Washington n'a pas commenté officiellement cette opération, mais le président sortant Donald Trump a retweeté un article et des commentaires sur l'affaire.

M. Trump a sorti son pays de l'accord international sur le nucléaire iranien conclu à Vienne en 2015, au nom d'une politique de "pression maximale" contre l'Iran, que son gouvernement est déterminé à appliquer jusqu'à la fin de son mandat.

Le chef de la diplomatie américaine Mike Pompeo, qui vient d'effectuer une visite en Israël, a encore imposé vendredi de nouvelles sanctions économiques contre quatre sociétés chinoises et russes accusées d'avoir soutenu le développement du programme nucléaire iranien.

"Cette administration est là jusqu'au 20 janvier" et "elle continuera à mettre en oeuvre ses politiques jusqu'à la fin", a assuré récemment un haut responsable du département d'Etat, qui a requis l'anonymat. 

"J'espère que ce rapport de forces favorable que l'administration tente tellement d'obtenir", le prochain gouvernement américain "en fera bon usage pour pousser les Iraniens à se comporter comme un pays normal", a-t-il ajouté.

"Sabotage de la diplomatie" 

Mais pour la plupart des analystes américains, l'assassinat de Mohsen Fakhrizadeh est dangereux et affaiblit la position de Joe Biden qui, désireux de rompre avec l'unilatéralisme de Donald Trump, a dit vouloir offrir "à l'Iran une voie crédible de retour à la diplomatie" en vue d'une réintégration des Etats-Unis à l'accord sur le nucléaire iranien. 

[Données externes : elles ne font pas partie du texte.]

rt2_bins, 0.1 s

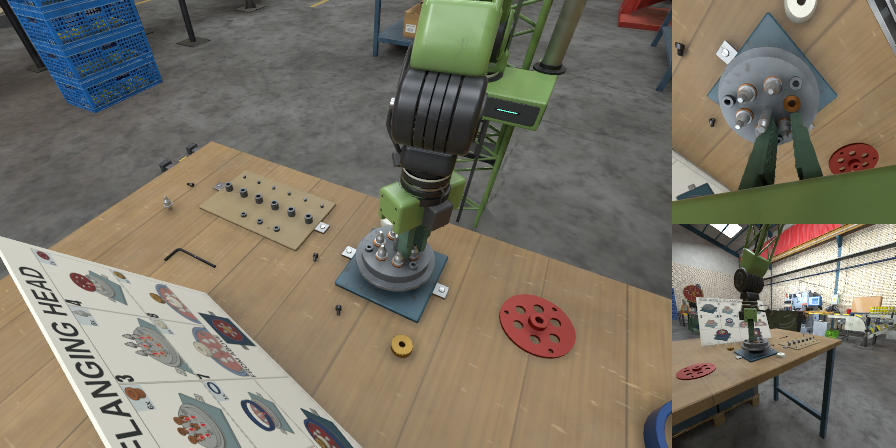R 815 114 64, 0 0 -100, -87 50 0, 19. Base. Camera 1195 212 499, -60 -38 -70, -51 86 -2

Pour John Brennan, ancien patron de la CIA, c'est un "acte criminel et extrêmement dangereux", qui risque d'entraîner des "représailles létales et une nouvelle phase de conflit régional".

M. Brennan, qui était à la tête de l'agence de renseignement américaine de 2013 à 2017, sous la présidence de Barack Obama et alors que Joe Biden était vice-président, a exhorté l'Iran à "résister à l'envie" d'exercer des représailles et d'attendre "le retour de dirigeants américains responsables sur la scène internationale".

Alors que les Etats-Unis ont envoyé dans le Golfe le porte-avions USS Nimitz, tout en assurant que cela n'avait rien à voir avec l'assassinat du scientifique iranien, l'Allemagne a mis en garde samedi contre "une nouvelle escalade de la situation" tandis que les Nations unies ont exhorté les parties "à la retenue". 

"A quelques semaines de l'entrée en fonction du nouveau gouvernement aux Etats-Unis, il s'agit de conserver les marges existantes de dialogue avec l'Iran afin de pouvoir régler par la négociation le conflit sur le programme atomique iranien", a indiqué à l'AFP un porte-parole du ministère des Affaires étrangères allemand.

Un avis partagé par Ben Friedman, professeur à la George Washington University, pour qui cet assassinat "aidera probablement l'aile dure en Iran qui veut des armes nucléaires". C'est aussi "un acte de sabotage visant la diplomatie et les intérêts des Etats-Unis", a-t-il tweeté.

"C'est une action scandaleuse, destinée à saper les relations diplomatiques entre un nouveau gouvernement américain et l'Iran", a estimé pour sa part Ben Rhodes, ancien conseiller diplomatique de Barack Obama. "Il est temps que cette escalade continue cesse".

Certains pourtant voient dans cette opération un levier que le gouvernement Biden pourrait utiliser dans d'éventuelles discussions avec Téhéran.

"Il reste encore deux mois avant que Joe Biden prenne ses fonctions", a noté Mark Dubowitz, directeur du centre de réflexion conservateur Foundation for Defense of Democracies. "C'est bien suffisant pour que les Etats-Unis et Israël infligent des dommages sévères au régime en Iran et donner des moyens de pression à l'administration Biden".